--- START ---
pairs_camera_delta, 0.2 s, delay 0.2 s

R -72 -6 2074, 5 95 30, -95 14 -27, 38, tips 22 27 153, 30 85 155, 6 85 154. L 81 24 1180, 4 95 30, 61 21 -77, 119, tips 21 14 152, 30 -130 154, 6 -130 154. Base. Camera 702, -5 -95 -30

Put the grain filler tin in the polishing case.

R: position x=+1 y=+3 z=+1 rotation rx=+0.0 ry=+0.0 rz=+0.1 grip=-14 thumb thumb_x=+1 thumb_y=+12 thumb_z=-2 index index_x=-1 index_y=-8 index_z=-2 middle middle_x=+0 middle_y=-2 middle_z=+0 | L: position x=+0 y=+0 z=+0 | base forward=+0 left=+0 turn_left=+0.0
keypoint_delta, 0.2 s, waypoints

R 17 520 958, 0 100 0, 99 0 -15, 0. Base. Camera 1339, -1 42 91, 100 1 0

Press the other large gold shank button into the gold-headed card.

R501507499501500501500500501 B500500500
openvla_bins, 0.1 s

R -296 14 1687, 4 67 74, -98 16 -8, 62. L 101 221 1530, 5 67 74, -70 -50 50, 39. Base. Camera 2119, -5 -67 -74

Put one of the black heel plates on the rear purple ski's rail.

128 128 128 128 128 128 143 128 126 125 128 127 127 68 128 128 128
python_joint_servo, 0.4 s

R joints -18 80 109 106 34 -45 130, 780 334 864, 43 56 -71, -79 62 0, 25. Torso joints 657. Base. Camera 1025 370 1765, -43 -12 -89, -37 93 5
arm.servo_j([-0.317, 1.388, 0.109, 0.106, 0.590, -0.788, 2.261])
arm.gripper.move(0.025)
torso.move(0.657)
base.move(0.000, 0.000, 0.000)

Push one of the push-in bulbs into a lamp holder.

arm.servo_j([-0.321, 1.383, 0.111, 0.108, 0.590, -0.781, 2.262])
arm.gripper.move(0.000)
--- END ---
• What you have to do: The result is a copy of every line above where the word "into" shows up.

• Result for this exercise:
Press the other large gold shank button into the gold-headed card.
Push one of the push-in bulbs into a lamp holder.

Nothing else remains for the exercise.